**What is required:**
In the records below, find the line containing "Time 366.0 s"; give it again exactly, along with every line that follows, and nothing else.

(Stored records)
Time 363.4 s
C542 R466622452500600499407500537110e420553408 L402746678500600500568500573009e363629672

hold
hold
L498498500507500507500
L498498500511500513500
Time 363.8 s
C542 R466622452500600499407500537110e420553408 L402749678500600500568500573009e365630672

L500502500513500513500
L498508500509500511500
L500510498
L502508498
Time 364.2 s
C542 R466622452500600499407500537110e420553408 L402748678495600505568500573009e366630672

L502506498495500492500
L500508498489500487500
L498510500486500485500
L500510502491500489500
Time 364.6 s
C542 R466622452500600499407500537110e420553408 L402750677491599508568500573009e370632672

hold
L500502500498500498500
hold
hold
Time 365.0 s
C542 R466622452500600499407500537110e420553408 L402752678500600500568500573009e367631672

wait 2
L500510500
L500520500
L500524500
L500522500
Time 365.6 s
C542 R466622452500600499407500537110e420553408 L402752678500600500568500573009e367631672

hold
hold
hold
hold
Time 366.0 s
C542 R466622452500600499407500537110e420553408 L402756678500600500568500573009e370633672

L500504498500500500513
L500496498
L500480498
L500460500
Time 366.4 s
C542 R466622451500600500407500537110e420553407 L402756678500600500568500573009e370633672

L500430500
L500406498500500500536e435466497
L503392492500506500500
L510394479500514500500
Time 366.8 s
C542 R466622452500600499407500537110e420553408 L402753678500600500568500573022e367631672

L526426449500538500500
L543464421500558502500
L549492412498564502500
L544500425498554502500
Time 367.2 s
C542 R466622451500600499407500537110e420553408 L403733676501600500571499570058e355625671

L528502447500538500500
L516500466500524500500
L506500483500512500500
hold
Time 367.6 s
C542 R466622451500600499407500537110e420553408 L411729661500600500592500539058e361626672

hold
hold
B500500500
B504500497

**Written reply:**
Time 366.0 s
C542 R466622452500600499407500537110e420553408 L402756678500600500568500573009e370633672

L500504498500500500513
L500496498
L500480498
L500460500
Time 366.4 s
C542 R466622451500600500407500537110e420553407 L402756678500600500568500573009e370633672

L500430500
L500406498500500500536e435466497
L503392492500506500500
L510394479500514500500
Time 366.8 s
C542 R466622452500600499407500537110e420553408 L402753678500600500568500573022e367631672

L526426449500538500500
L543464421500558502500
L549492412498564502500
L544500425498554502500
Time 367.2 s
C542 R466622451500600499407500537110e420553408 L403733676501600500571499570058e355625671

L528502447500538500500
L516500466500524500500
L506500483500512500500
hold
Time 367.6 s
C542 R466622451500600499407500537110e420553408 L411729661500600500592500539058e361626672

hold
hold
B500500500
B504500497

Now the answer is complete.